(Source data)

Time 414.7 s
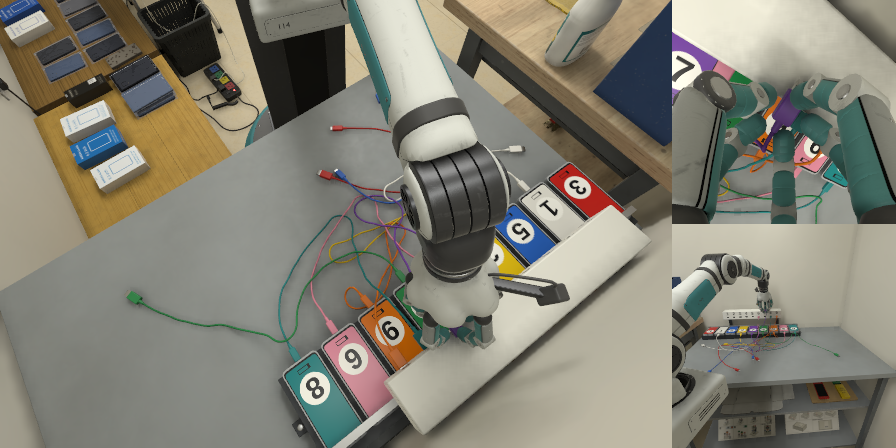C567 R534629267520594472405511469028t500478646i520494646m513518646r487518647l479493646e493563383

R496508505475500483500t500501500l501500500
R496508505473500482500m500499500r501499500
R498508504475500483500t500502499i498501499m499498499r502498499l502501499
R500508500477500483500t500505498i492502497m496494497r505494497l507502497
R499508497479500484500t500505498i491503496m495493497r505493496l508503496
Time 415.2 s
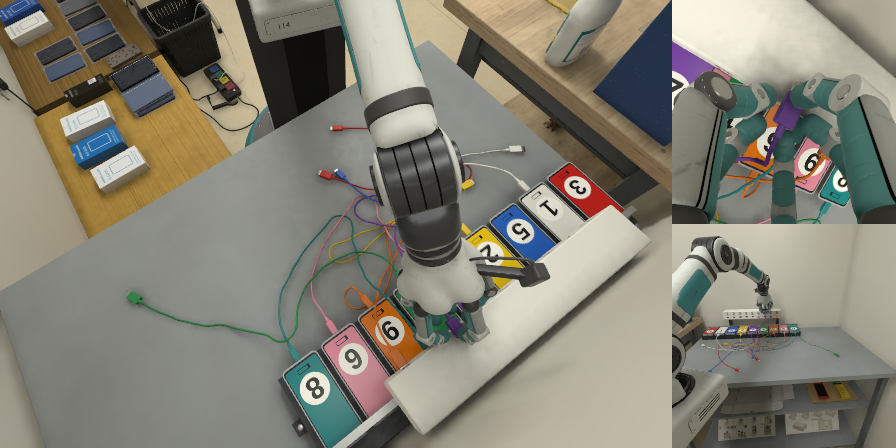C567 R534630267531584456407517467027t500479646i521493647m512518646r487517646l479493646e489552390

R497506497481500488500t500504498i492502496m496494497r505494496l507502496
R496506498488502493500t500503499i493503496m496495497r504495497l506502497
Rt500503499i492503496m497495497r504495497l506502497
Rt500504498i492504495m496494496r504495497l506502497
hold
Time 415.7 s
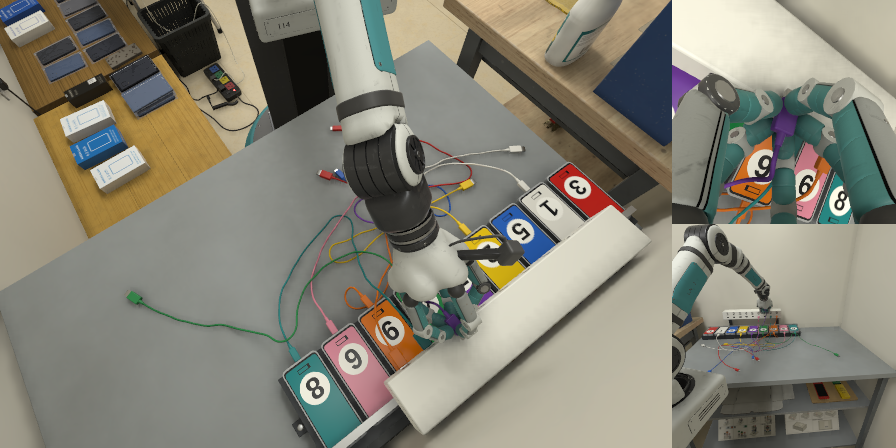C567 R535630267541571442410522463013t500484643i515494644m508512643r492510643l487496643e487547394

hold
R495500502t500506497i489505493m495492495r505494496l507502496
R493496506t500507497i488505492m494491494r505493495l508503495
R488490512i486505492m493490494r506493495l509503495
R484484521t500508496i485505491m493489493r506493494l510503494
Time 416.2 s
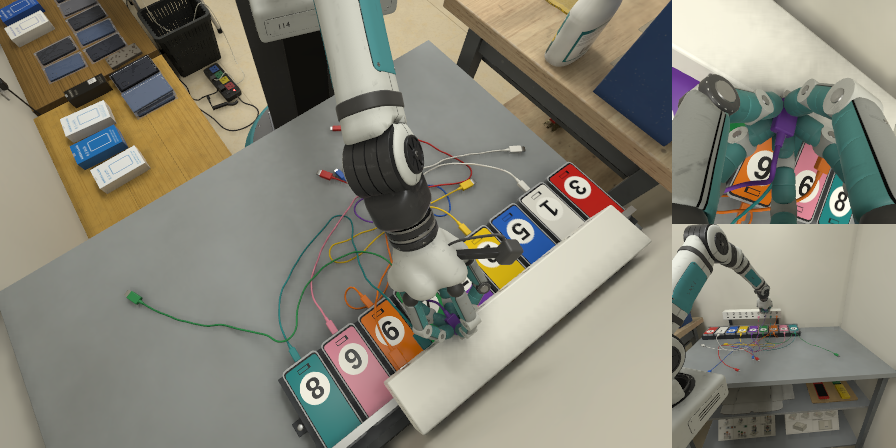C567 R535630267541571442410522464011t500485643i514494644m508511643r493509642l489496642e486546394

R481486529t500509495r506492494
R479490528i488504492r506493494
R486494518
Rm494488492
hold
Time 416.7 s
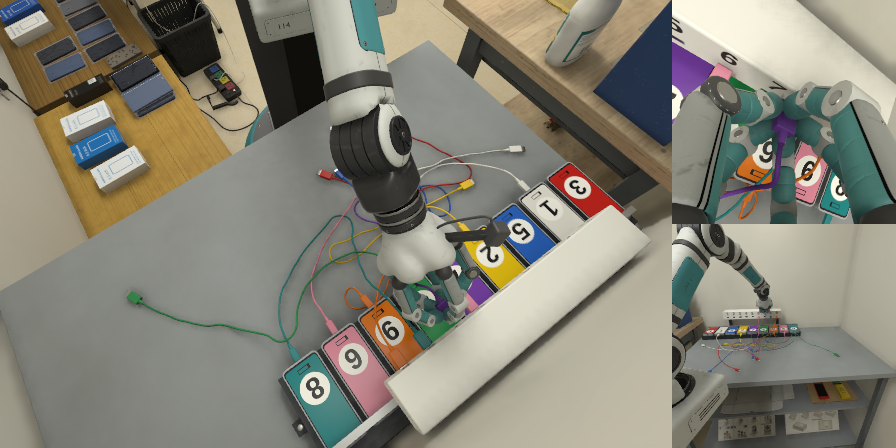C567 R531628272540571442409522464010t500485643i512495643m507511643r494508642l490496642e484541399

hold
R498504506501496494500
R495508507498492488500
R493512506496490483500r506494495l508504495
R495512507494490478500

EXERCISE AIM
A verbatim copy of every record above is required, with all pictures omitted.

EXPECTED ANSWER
Time 414.7 s
C567 R534629267520594472405511469028t500478646i520494646m513518646r487518647l479493646e493563383

R496508505475500483500t500501500l501500500
R496508505473500482500m500499500r501499500
R498508504475500483500t500502499i498501499m499498499r502498499l502501499
R500508500477500483500t500505498i492502497m496494497r505494497l507502497
R499508497479500484500t500505498i491503496m495493497r505493496l508503496
Time 415.2 s
C567 R534630267531584456407517467027t500479646i521493647m512518646r487517646l479493646e489552390

R497506497481500488500t500504498i492502496m496494497r505494496l507502496
R496506498488502493500t500503499i493503496m496495497r504495497l506502497
Rt500503499i492503496m497495497r504495497l506502497
Rt500504498i492504495m496494496r504495497l506502497
hold
Time 415.7 s
C567 R535630267541571442410522463013t500484643i515494644m508512643r492510643l487496643e487547394

hold
R495500502t500506497i489505493m495492495r505494496l507502496
R493496506t500507497i488505492m494491494r505493495l508503495
R488490512i486505492m493490494r506493495l509503495
R484484521t500508496i485505491m493489493r506493494l510503494
Time 416.2 s
C567 R535630267541571442410522464011t500485643i514494644m508511643r493509642l489496642e486546394

R481486529t500509495r506492494
R479490528i488504492r506493494
R486494518
Rm494488492
hold
Time 416.7 s
C567 R531628272540571442409522464010t500485643i512495643m507511643r494508642l490496642e484541399

hold
R498504506501496494500
R495508507498492488500
R493512506496490483500r506494495l508504495
R495512507494490478500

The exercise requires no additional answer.